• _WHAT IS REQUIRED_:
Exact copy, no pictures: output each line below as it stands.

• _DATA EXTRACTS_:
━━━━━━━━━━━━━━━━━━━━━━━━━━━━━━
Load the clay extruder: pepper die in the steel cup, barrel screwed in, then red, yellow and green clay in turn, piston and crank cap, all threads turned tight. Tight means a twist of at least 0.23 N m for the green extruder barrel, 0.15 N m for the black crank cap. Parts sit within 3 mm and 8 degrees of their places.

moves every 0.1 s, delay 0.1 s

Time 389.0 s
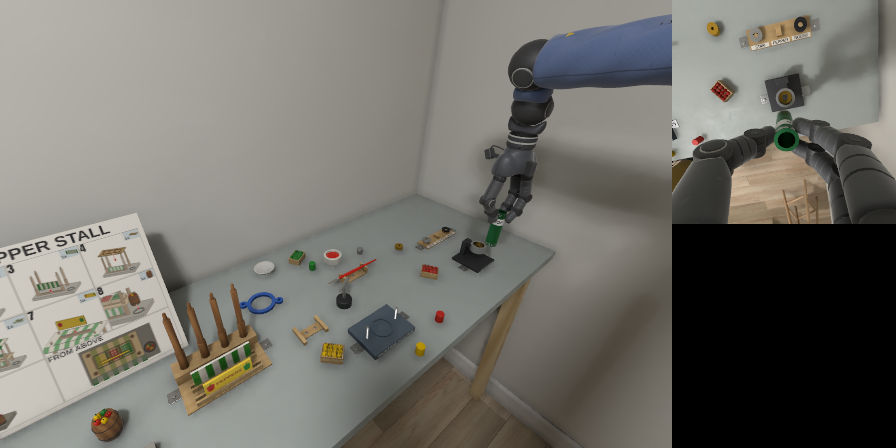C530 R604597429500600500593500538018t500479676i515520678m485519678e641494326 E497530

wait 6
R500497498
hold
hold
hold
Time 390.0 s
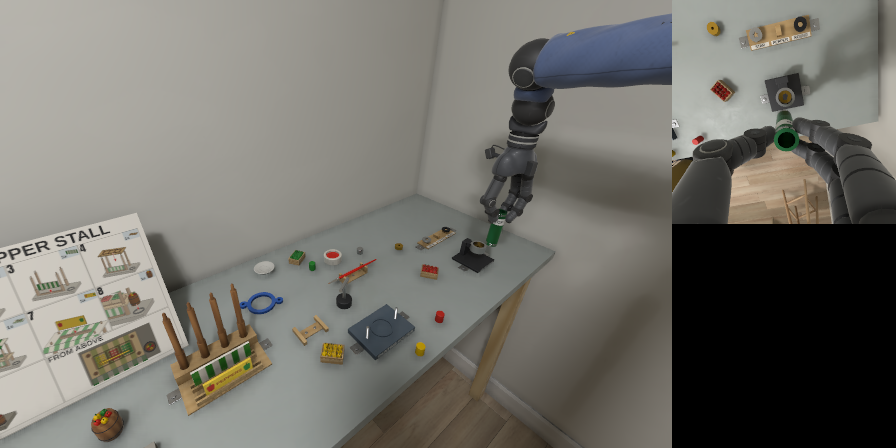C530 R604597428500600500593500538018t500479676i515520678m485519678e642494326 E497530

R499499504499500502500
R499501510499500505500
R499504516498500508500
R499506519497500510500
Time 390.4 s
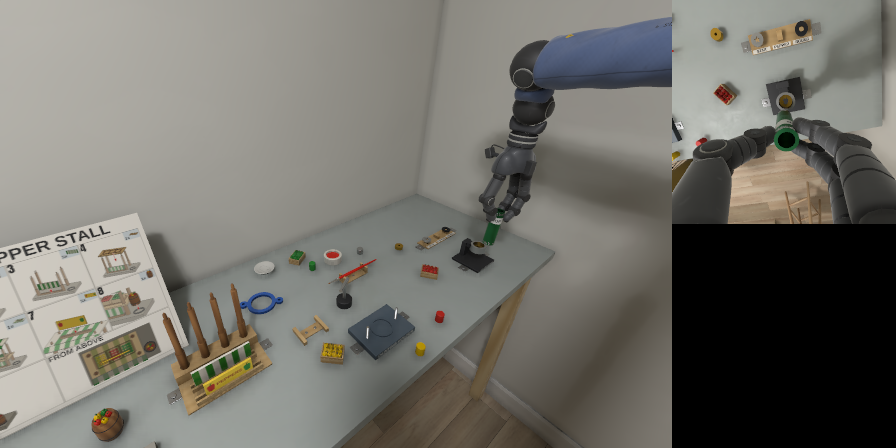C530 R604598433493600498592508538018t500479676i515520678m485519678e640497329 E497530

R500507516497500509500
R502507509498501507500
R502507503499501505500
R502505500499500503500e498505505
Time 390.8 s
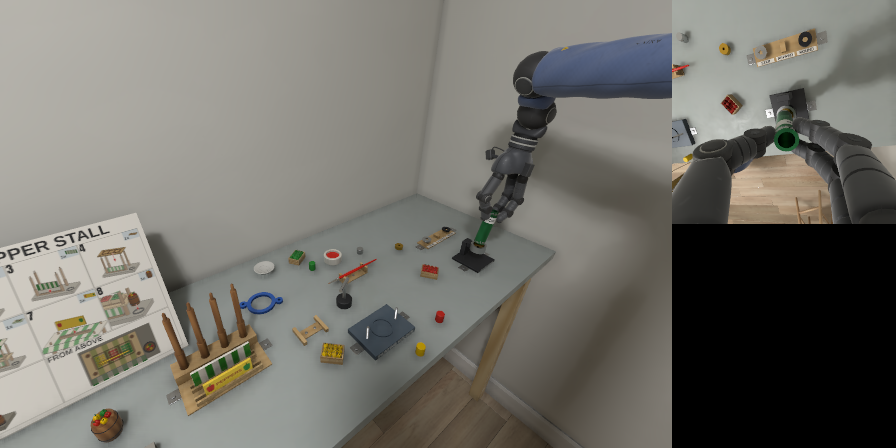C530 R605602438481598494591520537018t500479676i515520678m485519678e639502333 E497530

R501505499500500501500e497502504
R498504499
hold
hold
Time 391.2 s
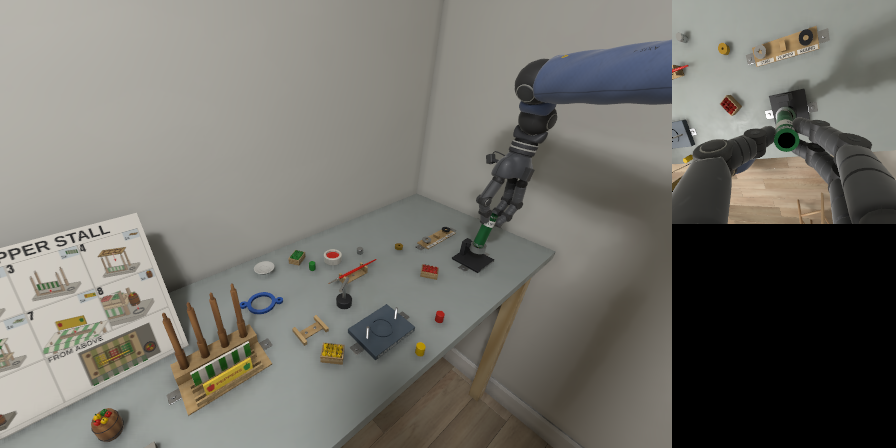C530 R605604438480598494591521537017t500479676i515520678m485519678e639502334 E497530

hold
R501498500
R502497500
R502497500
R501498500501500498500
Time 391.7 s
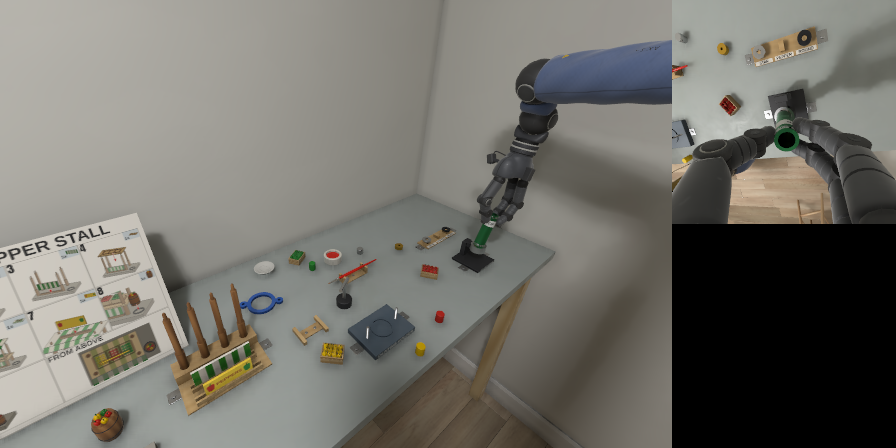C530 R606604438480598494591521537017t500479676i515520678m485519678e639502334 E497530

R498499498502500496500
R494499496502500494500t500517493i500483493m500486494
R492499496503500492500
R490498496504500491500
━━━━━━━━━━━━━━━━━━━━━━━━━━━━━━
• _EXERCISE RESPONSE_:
Load the clay extruder: pepper die in the steel cup, barrel screwed in, then red, yellow and green clay in turn, piston and crank cap, all threads turned tight. Tight means a twist of at least 0.23 N m for the green extruder barrel, 0.15 N m for the black crank cap. Parts sit within 3 mm and 8 degrees of their places.

moves every 0.1 s, delay 0.1 s

Time 389.0 s
C530 R604597429500600500593500538018t500479676i515520678m485519678e641494326 E497530

wait 6
R500497498
hold
hold
hold
Time 390.0 s
C530 R604597428500600500593500538018t500479676i515520678m485519678e642494326 E497530

R499499504499500502500
R499501510499500505500
R499504516498500508500
R499506519497500510500
Time 390.4 s
C530 R604598433493600498592508538018t500479676i515520678m485519678e640497329 E497530

R500507516497500509500
R502507509498501507500
R502507503499501505500
R502505500499500503500e498505505
Time 390.8 s
C530 R605602438481598494591520537018t500479676i515520678m485519678e639502333 E497530

R501505499500500501500e497502504
R498504499
hold
hold
Time 391.2 s
C530 R605604438480598494591521537017t500479676i515520678m485519678e639502334 E497530

hold
R501498500
R502497500
R502497500
R501498500501500498500
Time 391.7 s
C530 R606604438480598494591521537017t500479676i515520678m485519678e639502334 E497530

R498499498502500496500
R494499496502500494500t500517493i500483493m500486494
R492499496503500492500
R490498496504500491500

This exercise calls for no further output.